An autonomous car is a vehicle capable of sensing its environment and operating without human involvement. A human passenger is not required to take control of the vehicle at any time, nor is a human passenger required to be present in the vehicle at all. An autonomous car can go anywhere a traditional car goes and do everything that an experienced human driver does.
Autonomous cars rely on sensors, actuators, complex algorithms, machine learning systems, and powerful processors to execute software.
Autonomous cars create and maintain a map of their surroundings based on a variety of sensors situated in different parts of the vehicle. Radar sensors monitor the position of nearby vehicles. Video cameras detect traffic lights, read road signs, track other vehicles, and look for pedestrians. Lidar (light detection and ranging) sensors bounce pulses of light off the car’s surroundings to measure distances, detect road edges, and identify lane markings. Ultrasonic sensors in the wheels detect curbs and other vehicles when parking.
Sophisticated software then processes all this sensory input, plots a path, and sends instructions to the car’s actuators, which control acceleration, braking, and steering. Hard-coded rules, obstacle avoidance algorithms, predictive modeling, and object recognition help the software follow traffic rules and navigate obstacles.
The scenarios for convenience and quality-of-life improvements are limitless. The elderly and the physically disabled would have independence. If your kids were at summer camp and forgot their bathing suits and toothbrushes, the car could bring them the missing items. You could even send your dog to a veterinary appointment.
But the real promise of autonomous cars is the potential for dramatically lowering CO2 emissions. In a recent study, experts identified three trends that, if adopted concurrently, would unleash the full potential of autonomous cars: vehicle automation, vehicle electrification, and ridesharing. By 2050, these “three revolutions in urban transportation” could:
- Reduce traffic congestion (30% fewer vehicles on the road)
- Cut transportation costs by 40% (in terms of vehicles, fuel, and infrastructure)
- Improve walkability and livability
- Free up parking lots for other uses (schools, parks, community centers)
- Reduce urban CO2 emissions by 80% worldwide
The concept of Vision Transformer (ViT) is an extension of the original concept of Transformer. It is only the application of Transformer in the image domain with slight modification in the implementation in order to handle the different data modality. More specifically, a ViT uses different methods for tokenization and embedding. However, the generic architecture remains the same. An input image is split into a set of image patches, called visual tokens. The visual tokens are embedded into a set of encoded vectors of fixed dimension. The position of a patch in the image is embedded along with the encoded vector and fed into the transformer encoder network which is essentially the same as the one responsible for processing the text input.

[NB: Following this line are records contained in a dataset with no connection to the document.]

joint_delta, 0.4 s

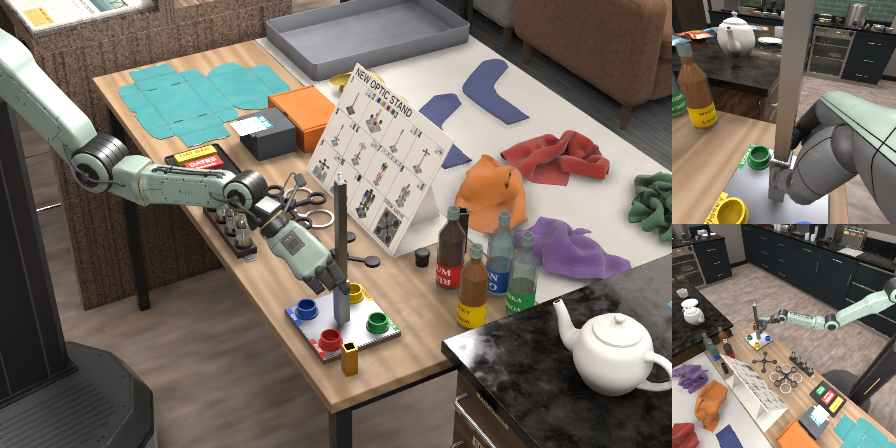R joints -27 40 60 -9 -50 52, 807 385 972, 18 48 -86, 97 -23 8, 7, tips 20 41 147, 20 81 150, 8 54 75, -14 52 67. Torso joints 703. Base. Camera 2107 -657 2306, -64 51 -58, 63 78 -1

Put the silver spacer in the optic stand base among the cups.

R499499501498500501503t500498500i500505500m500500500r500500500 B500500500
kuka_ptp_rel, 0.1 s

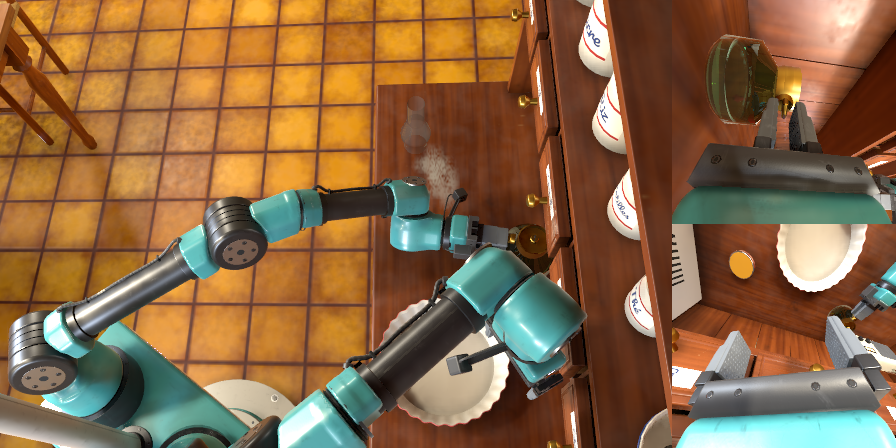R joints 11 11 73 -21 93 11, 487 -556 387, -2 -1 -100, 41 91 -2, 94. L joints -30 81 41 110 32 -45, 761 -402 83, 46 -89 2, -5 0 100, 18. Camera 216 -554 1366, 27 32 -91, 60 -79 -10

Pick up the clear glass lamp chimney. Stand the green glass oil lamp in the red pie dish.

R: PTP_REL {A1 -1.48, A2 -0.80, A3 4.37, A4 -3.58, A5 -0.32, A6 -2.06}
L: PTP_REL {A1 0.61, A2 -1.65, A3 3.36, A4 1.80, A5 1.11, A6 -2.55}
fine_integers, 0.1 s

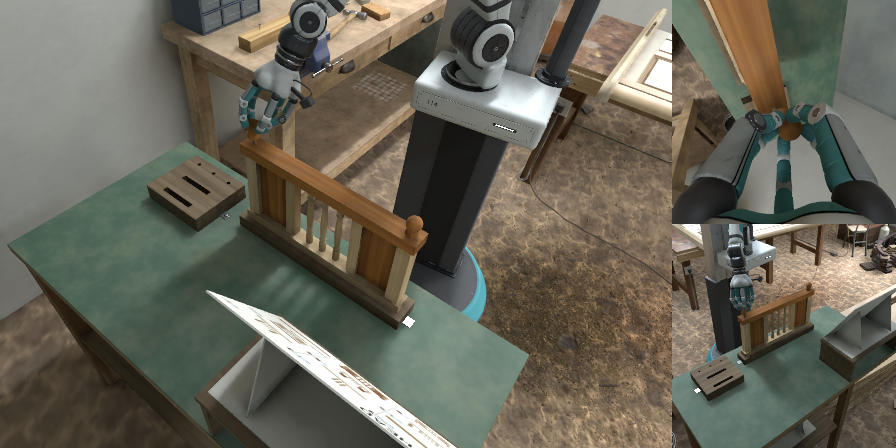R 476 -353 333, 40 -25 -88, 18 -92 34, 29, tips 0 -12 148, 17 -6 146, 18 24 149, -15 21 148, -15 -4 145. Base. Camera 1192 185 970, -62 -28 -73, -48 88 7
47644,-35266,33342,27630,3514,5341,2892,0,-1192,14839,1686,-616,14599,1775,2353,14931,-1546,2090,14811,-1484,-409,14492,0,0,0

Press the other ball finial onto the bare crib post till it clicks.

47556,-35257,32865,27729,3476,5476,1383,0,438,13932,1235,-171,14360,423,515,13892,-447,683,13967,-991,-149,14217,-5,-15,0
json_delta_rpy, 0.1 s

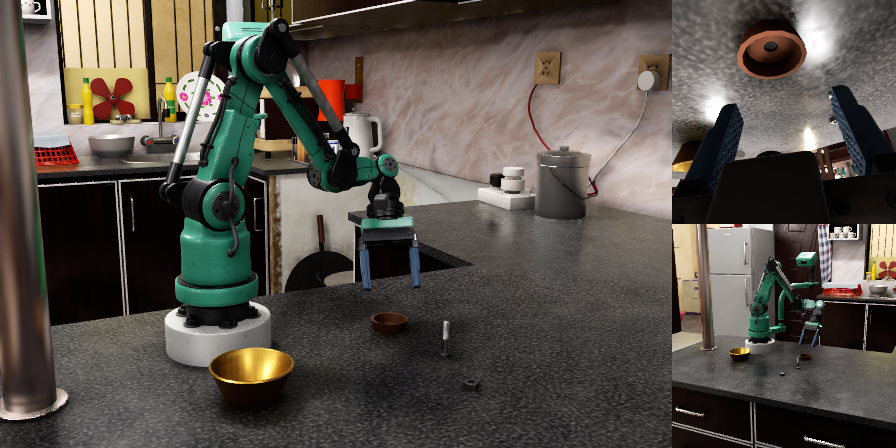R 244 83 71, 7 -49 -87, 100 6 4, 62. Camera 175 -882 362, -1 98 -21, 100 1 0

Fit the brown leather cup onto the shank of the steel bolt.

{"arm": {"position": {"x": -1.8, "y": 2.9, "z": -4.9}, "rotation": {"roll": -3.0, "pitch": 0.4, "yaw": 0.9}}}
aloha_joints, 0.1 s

There are multiple blocks in the ViT encoder and each block consists of three major processing elements: Layer Norm, Multi-head Attention Network (MSP) and Multi-Layer Perceptrons (MLP). Layer Norm keeps the training process on track and let model adapt to the variations among the training images. MSP is a network responsible for generation of attention maps from the given embedded visual tokens. These attention maps help network focus on most important regions in the image such as object(s).

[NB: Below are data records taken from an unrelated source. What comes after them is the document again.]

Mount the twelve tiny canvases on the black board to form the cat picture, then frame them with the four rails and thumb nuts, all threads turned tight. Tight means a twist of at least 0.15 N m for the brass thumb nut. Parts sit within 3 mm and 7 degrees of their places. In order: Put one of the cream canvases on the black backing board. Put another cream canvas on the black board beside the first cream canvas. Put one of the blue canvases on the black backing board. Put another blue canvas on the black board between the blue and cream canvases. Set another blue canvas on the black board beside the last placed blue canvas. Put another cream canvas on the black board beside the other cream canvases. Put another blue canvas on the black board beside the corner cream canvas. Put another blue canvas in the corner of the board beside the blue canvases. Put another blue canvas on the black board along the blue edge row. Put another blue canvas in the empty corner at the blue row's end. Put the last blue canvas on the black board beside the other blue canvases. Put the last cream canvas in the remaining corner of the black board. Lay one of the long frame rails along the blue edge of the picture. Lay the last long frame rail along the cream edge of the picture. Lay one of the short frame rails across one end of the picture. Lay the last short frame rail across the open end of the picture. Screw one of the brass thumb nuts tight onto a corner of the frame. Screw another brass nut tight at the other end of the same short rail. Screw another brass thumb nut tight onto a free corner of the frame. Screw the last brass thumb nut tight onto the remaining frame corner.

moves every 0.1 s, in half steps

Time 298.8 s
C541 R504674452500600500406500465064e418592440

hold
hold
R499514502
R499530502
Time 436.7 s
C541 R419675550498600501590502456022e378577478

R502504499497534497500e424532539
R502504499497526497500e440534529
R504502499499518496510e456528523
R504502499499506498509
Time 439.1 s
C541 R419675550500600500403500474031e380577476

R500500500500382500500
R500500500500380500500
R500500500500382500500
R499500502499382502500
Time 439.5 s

The differences between CNNs and Vision Transformers are many and lie mainly in their architectural differences. In fact, CNNs achieve excellent results even with training based on data volumes that are not as large as those required by Vision Transformers. This different behaviour seems to derive from the presence in the CNNs of some inductive biases that can be somehow exploited by these networks to grasp more quickly the particularities of the analysed images even if, on the other hand, they end up limiting them making it more complex to grasp global relations.
On the other hand, the Vision Transformers are free from these biases which leads them to be able to capture also global and wider range relations but at the cost of a more onerous training in terms of data. Vision Transformers also proved to be much more robust to input image distortions such as adversarial patches or permutations. However, choosing one architecture over another is not always the wisest choice, and excellent results have been obtained in several Computer Vision tasks through hybrid architectures combining convolutional layers with Vision Transformers.
In 2016 nvidia introduced End-to-End Deep Learning for Self-Driving Cars paper which used 3 camera provided images as input and the steering value as output and used CNN based model in order to take the decision.
In our own implementation we will be developing a ViT instead of the CNN used in the paper. In general self driving car technologies have advanced in the last years exponentially and most of the solutions now are based on reinforcement learning but in this implementaion we will be formulating the problem in a supervised manner with the hardware scheme presented in the paper mentioned before.
The data collection process in the original data was based on real scinareos of driving on a wide variety of roads and in a diverse set of lighting and weather conditions. We gathered surface street data in central New Jersey and highway data from Illinois, Michigan, Pennsylvania, and New York. Other road types include two-lane roads (with and without lane markings), residential roads with parked cars, tunnels, and unpaved roads. In our implementation here we will be using Udacity simulator provided specially for this purpose.